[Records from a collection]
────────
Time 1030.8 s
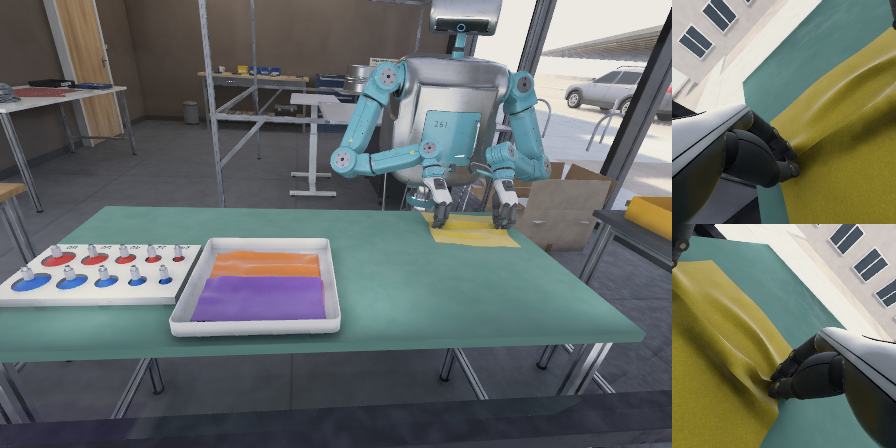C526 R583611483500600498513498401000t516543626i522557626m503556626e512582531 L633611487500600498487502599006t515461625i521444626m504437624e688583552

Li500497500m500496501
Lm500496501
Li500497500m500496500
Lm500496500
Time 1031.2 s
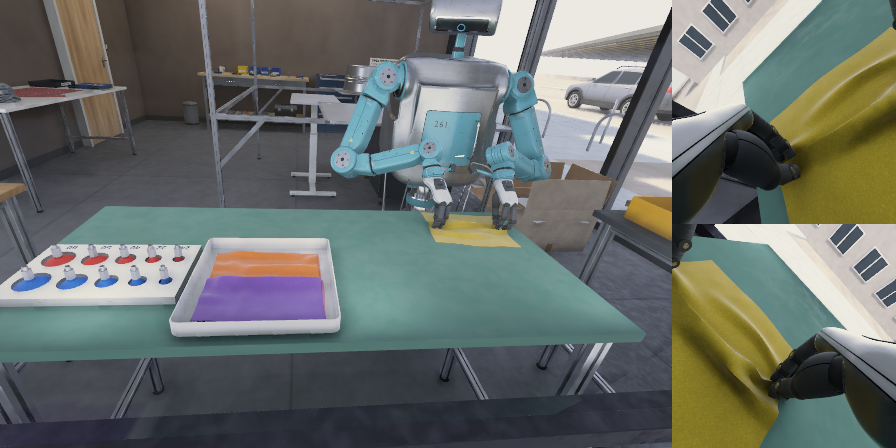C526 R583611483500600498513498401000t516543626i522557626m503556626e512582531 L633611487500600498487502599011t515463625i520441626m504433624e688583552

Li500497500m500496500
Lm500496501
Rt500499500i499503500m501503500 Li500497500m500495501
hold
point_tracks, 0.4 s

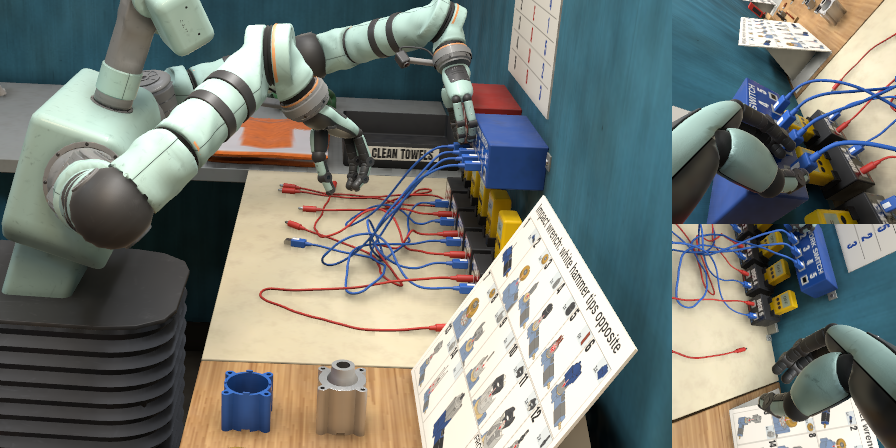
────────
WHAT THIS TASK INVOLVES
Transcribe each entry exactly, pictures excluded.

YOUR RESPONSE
Time 1030.8 s
C526 R583611483500600498513498401000t516543626i522557626m503556626e512582531 L633611487500600498487502599006t515461625i521444626m504437624e688583552

Li500497500m500496501
Lm500496501
Li500497500m500496500
Lm500496500
Time 1031.2 s
C526 R583611483500600498513498401000t516543626i522557626m503556626e512582531 L633611487500600498487502599011t515463625i520441626m504433624e688583552

Li500497500m500496500
Lm500496501
Rt500499500i499503500m501503500 Li500497500m500495501
hold
point_tracks, 0.4 s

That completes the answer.